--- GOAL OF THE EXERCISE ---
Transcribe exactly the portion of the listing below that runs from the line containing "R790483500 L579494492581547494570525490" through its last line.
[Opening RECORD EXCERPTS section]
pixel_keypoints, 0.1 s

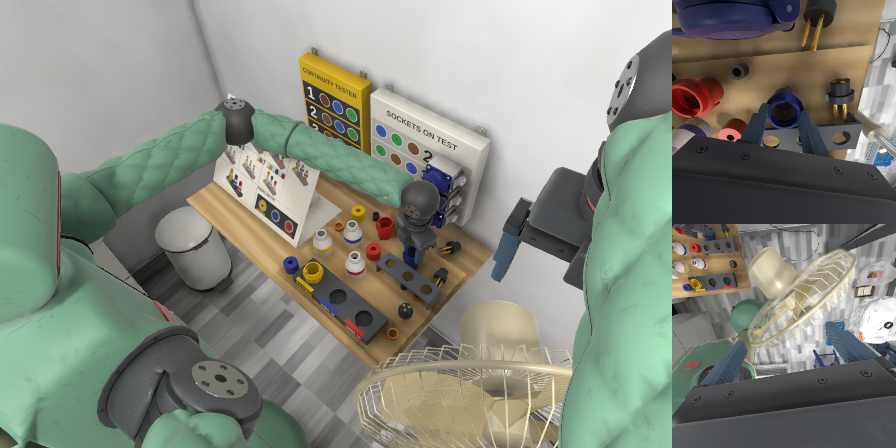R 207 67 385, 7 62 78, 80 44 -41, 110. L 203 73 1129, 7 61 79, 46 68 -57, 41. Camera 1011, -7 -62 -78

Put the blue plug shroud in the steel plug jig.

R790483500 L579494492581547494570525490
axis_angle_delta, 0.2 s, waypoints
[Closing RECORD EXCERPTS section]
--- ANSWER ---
R790483500 L579494492581547494570525490
axis_angle_delta, 0.2 s, waypoints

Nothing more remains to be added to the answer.